Von einer "weiten" kulturellen, wirtschaftlichen und politischen Überlegenheit des islamischen Kulturkreises bis ins 17. Jahrhundert zu sprechen, ist meines Erachtens falsch.
Aber selbst wenn Al-Abboud mit ihrer These Recht haben sollte – und spätestens hier fängt die Politik an –, heißt das noch lange nicht, dass ihre Schlussfolgerungen korrekt sind. Um, wie Al-Abboud behauptet, aus Neid anti-islamische Topoi zu verinnerlichen, hätten die Europäer mit dieser Überlegenheit des Orients überhaupt erst einmal in Kontakt kommen müssen. Und ein solcher Kontakt fand einfach nicht statt in einer Zeit, als die meisten Menschen in dem Haus starben, in dem sie geboren worden waren. Er beschränkte sich auf eine kulturschaffende Elite, die (siehe weiter unten) durchaus differenziert dachte.
Al-Abboud ignoriert auch eine sehr viel naheliegendere Erklärung für die von ihr ausgemachte Islamophobie mittelalterlicher und frühneuzeitlicher christlicher Quellen. Die Kontakte des Okzidents mit dem Orient waren meist kriegerischer Natur, und entsprechend fiel der Tenor aus. Umgekehrt funktionierte das genauso, wie Maalouf in 'Der Heilige Krieg der Barbaren' gezeigt hat. Die Muslime kannten die Christen ebenfalls v.a. aus kriegerischen Zusammenstößen, folglich äußerten sich ihre Chronisten nicht positiver über sie. Wie es scheint, taugen Kriege nicht als Mittel zur Völkerverständigung.
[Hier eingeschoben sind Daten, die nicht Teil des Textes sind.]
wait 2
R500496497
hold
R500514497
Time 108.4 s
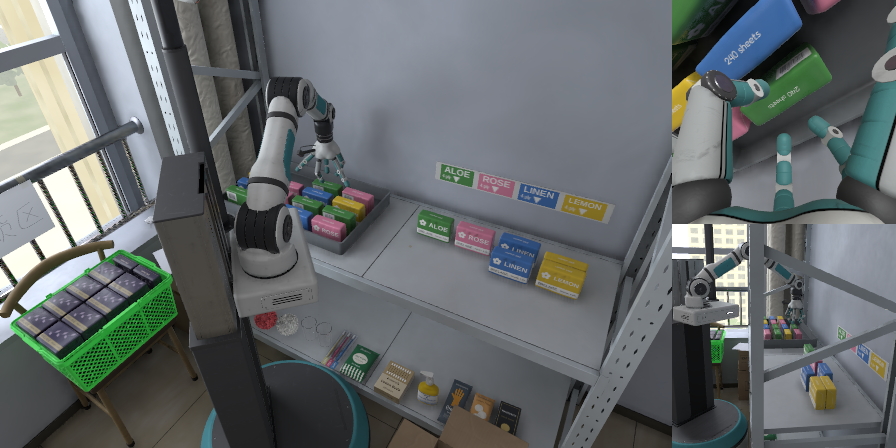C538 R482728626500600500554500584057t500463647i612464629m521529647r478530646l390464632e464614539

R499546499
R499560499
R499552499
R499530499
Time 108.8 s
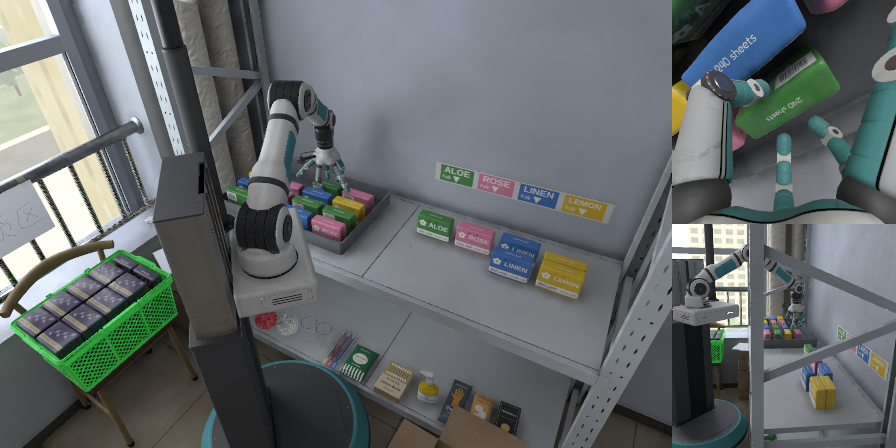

Und damit ist noch nichts gesagt über Al-Abbouds Ansinnen, eine bruchfreie Linie ziehen zu wollen von der Kreuzzugspropaganda eines Bernhard von Clairvaux zu der Zustimmung, die eine Marine Le Pen bei Wahlen erfährt. Das ist die identitätspolitische Komponente: das Bild des Weißen, der Rassist sein muss, ob er will oder nicht, ob er es bemerkt oder nicht, weil seine Kultur strukturell rassistisch sei. Wie kam es dann aber zu Phänomenen wie der Turquerie? Über Jahrhunderte war alles Orientalische in der Oberschicht v.a. Frankreichs und Englands positiv besetzt. Es herrschte eine regelrechte Begeisterung für den Orient. Man verschlang alles, was man an Literatur in die Finger bekam, erstand Möbel, Kunstwerke und Pflanzen, kleidete sich mitunter sogar orientalisch. Sieht so jahrhundertalte Islamophobie aus?